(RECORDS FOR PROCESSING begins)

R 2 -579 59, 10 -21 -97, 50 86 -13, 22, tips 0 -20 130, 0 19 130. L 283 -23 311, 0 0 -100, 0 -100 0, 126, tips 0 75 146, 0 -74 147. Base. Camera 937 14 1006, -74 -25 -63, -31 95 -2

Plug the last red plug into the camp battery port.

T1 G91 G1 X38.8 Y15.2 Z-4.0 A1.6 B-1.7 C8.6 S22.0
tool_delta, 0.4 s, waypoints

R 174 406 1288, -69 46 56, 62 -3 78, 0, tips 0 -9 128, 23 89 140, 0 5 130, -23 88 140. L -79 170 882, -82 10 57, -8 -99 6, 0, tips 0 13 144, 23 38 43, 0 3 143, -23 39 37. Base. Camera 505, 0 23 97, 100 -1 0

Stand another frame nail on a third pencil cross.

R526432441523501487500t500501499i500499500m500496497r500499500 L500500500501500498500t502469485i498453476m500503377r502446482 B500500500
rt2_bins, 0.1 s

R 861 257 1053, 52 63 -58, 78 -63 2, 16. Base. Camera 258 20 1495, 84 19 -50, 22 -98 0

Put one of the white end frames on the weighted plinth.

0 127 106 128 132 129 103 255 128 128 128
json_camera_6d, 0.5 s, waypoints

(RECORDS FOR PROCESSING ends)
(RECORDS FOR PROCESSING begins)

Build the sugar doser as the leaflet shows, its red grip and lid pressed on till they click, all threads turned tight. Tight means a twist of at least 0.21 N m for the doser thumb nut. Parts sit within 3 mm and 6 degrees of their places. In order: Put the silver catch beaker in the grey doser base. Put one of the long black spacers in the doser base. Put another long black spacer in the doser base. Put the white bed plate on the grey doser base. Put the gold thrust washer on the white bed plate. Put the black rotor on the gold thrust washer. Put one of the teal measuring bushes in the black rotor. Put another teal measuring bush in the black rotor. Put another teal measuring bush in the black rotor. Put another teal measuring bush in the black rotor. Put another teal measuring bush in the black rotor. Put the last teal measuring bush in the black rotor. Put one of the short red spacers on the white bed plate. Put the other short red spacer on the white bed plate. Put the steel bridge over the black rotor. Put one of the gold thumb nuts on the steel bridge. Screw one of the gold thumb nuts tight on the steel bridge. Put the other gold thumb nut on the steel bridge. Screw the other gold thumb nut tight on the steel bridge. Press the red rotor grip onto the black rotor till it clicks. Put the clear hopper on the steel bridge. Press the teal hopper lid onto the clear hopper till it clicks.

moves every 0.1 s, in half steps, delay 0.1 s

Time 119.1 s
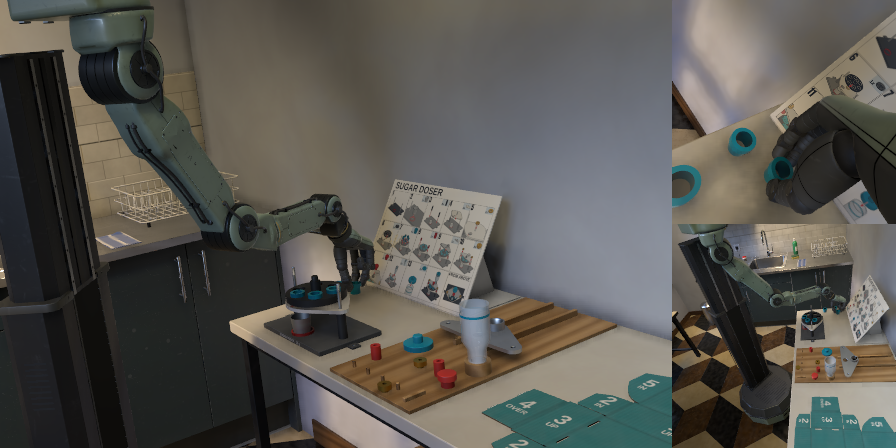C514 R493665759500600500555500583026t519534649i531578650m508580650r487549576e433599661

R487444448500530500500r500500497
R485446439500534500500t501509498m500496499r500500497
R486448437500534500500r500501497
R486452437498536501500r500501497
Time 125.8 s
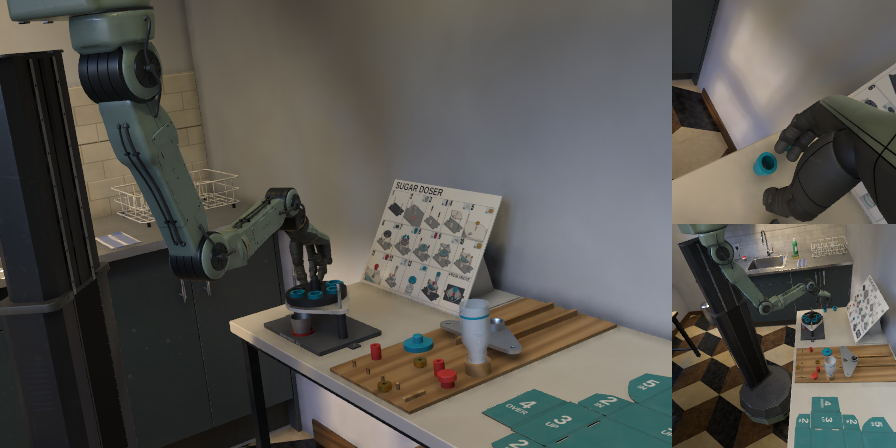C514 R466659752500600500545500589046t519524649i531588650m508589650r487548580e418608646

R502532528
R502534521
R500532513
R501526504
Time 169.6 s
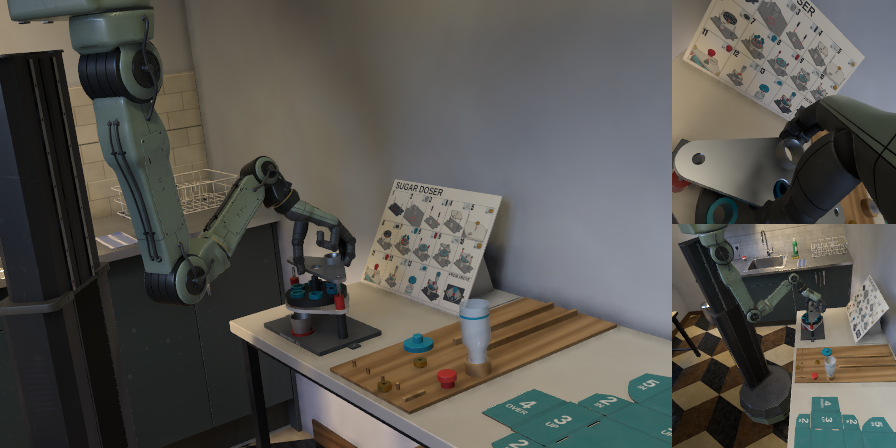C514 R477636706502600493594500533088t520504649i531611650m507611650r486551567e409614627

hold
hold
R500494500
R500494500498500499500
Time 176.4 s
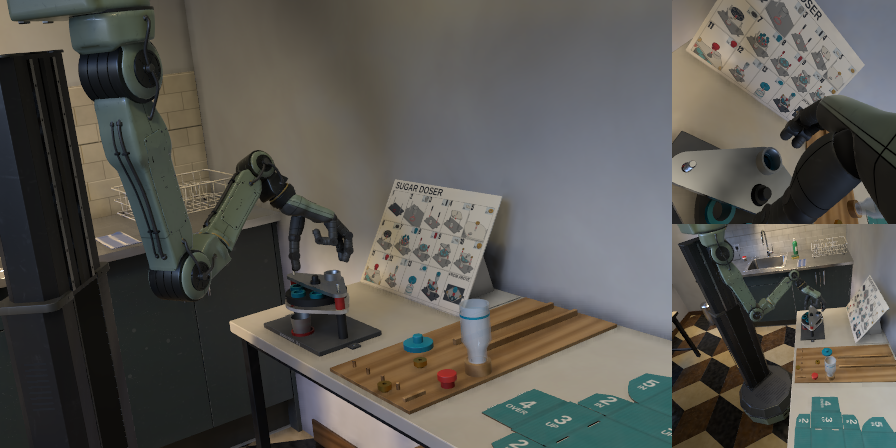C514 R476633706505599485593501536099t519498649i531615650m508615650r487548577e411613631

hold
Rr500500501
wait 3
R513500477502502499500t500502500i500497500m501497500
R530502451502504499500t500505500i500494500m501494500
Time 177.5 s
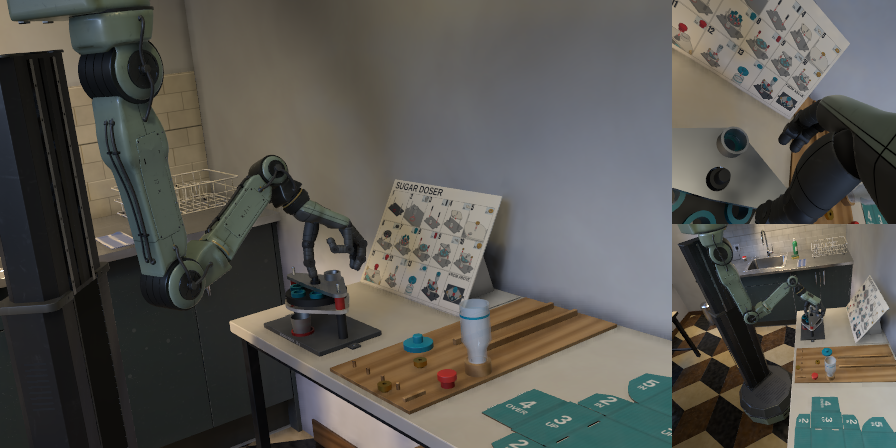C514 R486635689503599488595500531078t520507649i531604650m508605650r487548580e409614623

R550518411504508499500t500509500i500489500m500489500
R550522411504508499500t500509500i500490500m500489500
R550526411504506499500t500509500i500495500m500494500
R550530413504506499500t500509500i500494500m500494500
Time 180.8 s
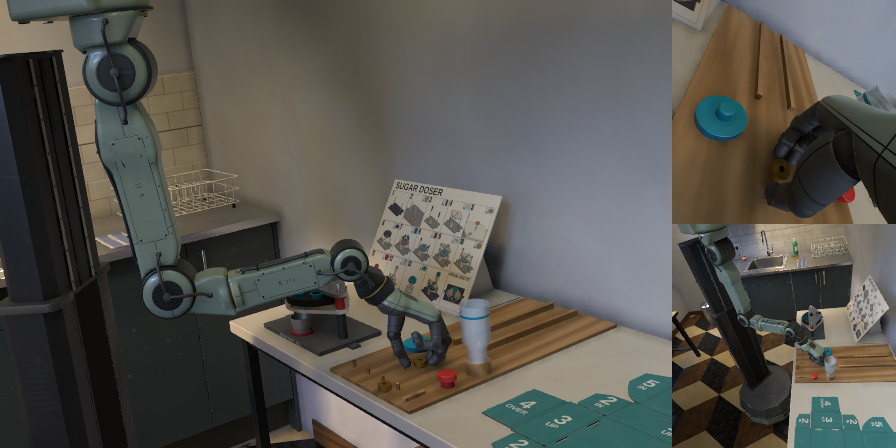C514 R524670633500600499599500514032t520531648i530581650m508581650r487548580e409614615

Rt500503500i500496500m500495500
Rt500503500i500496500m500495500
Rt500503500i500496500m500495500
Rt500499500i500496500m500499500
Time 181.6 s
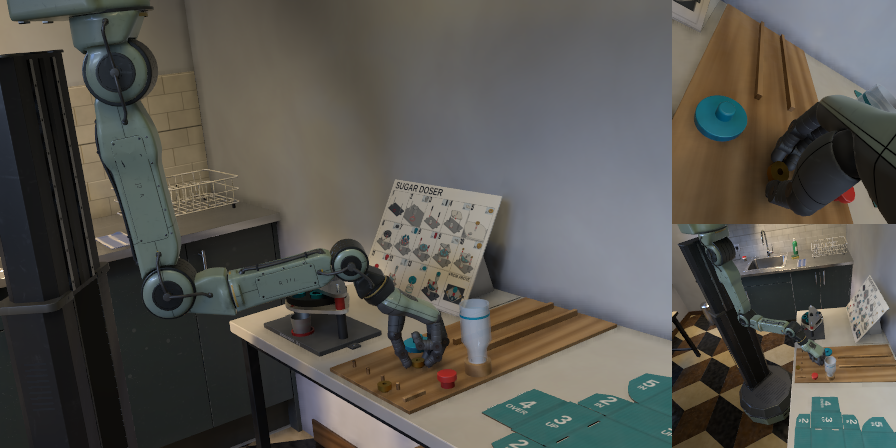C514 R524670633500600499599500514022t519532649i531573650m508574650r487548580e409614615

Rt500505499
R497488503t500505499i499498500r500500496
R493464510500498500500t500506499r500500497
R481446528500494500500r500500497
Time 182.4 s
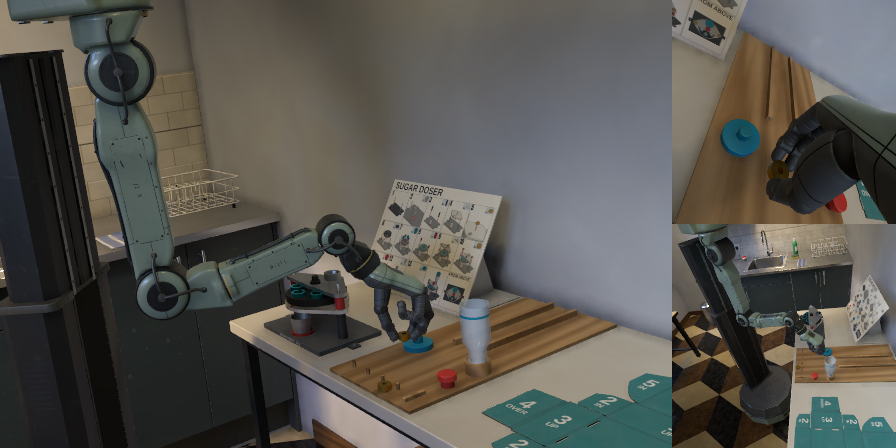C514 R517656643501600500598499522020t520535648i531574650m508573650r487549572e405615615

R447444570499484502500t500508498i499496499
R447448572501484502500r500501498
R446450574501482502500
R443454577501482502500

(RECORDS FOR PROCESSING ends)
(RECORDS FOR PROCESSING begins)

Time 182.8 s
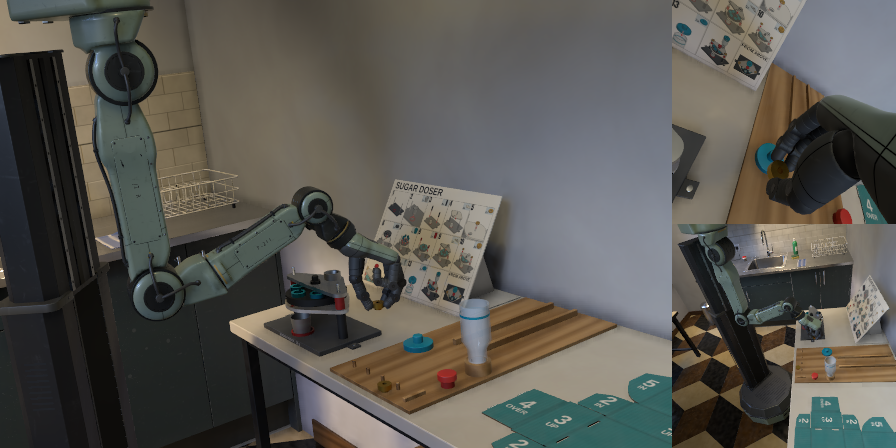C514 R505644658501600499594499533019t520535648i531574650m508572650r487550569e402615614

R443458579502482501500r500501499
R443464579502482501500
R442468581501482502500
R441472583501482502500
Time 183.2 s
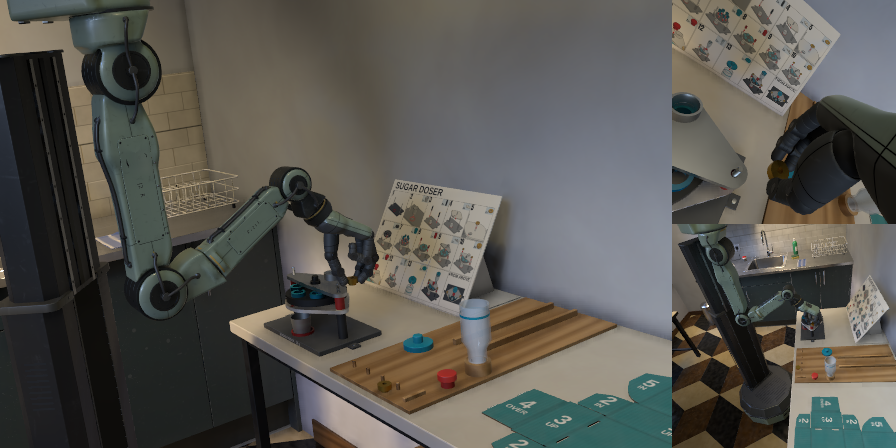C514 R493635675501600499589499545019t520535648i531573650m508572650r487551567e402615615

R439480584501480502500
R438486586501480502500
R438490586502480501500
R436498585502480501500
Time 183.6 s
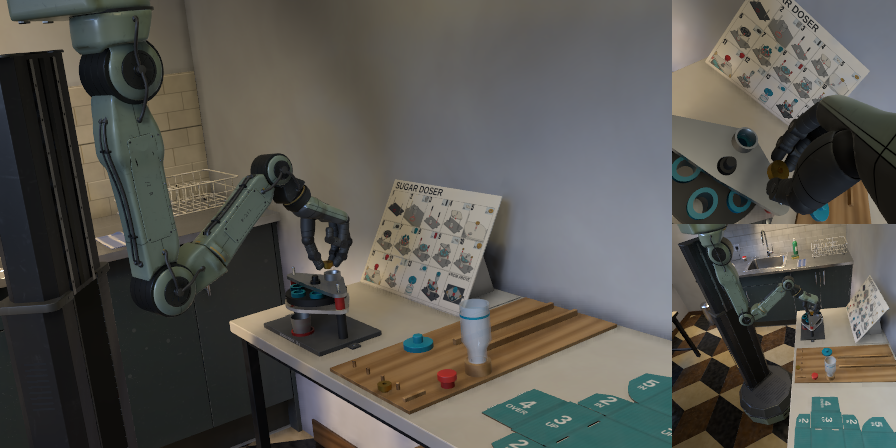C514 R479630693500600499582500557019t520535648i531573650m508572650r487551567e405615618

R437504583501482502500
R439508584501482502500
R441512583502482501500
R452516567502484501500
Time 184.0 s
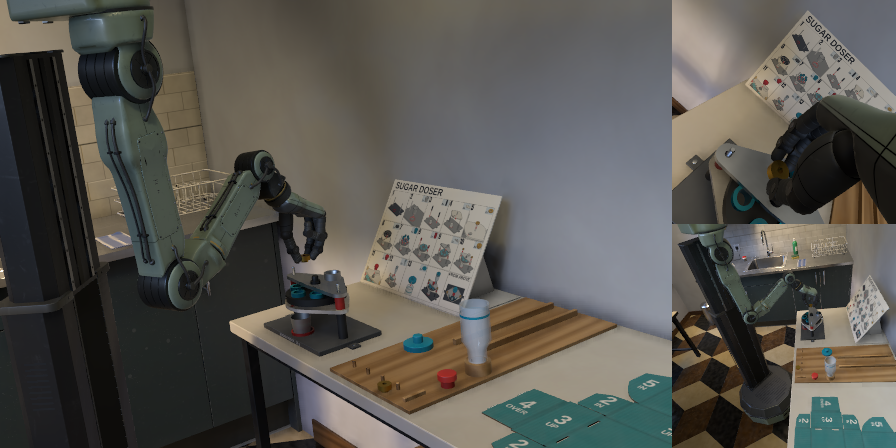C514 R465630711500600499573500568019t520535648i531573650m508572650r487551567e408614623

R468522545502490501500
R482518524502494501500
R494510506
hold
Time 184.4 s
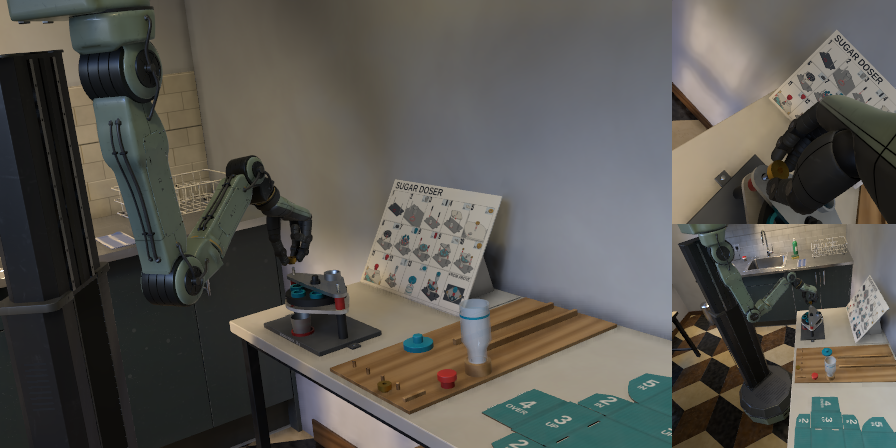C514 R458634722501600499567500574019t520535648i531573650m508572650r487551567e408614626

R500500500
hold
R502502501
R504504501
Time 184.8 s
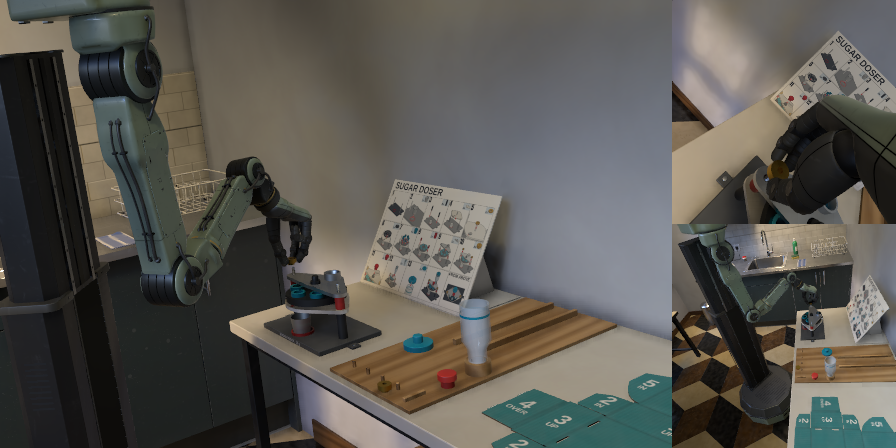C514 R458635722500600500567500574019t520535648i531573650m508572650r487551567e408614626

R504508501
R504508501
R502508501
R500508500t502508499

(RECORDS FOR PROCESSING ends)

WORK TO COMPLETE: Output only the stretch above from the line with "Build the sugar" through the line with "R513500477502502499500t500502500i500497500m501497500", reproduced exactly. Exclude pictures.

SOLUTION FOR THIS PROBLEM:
Build the sugar doser as the leaflet shows, its red grip and lid pressed on till they click, all threads turned tight. Tight means a twist of at least 0.21 N m for the doser thumb nut. Parts sit within 3 mm and 6 degrees of their places. In order: Put the silver catch beaker in the grey doser base. Put one of the long black spacers in the doser base. Put another long black spacer in the doser base. Put the white bed plate on the grey doser base. Put the gold thrust washer on the white bed plate. Put the black rotor on the gold thrust washer. Put one of the teal measuring bushes in the black rotor. Put another teal measuring bush in the black rotor. Put another teal measuring bush in the black rotor. Put another teal measuring bush in the black rotor. Put another teal measuring bush in the black rotor. Put the last teal measuring bush in the black rotor. Put one of the short red spacers on the white bed plate. Put the other short red spacer on the white bed plate. Put the steel bridge over the black rotor. Put one of the gold thumb nuts on the steel bridge. Screw one of the gold thumb nuts tight on the steel bridge. Put the other gold thumb nut on the steel bridge. Screw the other gold thumb nut tight on the steel bridge. Press the red rotor grip onto the black rotor till it clicks. Put the clear hopper on the steel bridge. Press the teal hopper lid onto the clear hopper till it clicks.

moves every 0.1 s, in half steps, delay 0.1 s

Time 119.1 s
C514 R493665759500600500555500583026t519534649i531578650m508580650r487549576e433599661

R487444448500530500500r500500497
R485446439500534500500t501509498m500496499r500500497
R486448437500534500500r500501497
R486452437498536501500r500501497
Time 125.8 s
C514 R466659752500600500545500589046t519524649i531588650m508589650r487548580e418608646

R502532528
R502534521
R500532513
R501526504
Time 169.6 s
C514 R477636706502600493594500533088t520504649i531611650m507611650r486551567e409614627

hold
hold
R500494500
R500494500498500499500
Time 176.4 s
C514 R476633706505599485593501536099t519498649i531615650m508615650r487548577e411613631

hold
Rr500500501
wait 3
R513500477502502499500t500502500i500497500m501497500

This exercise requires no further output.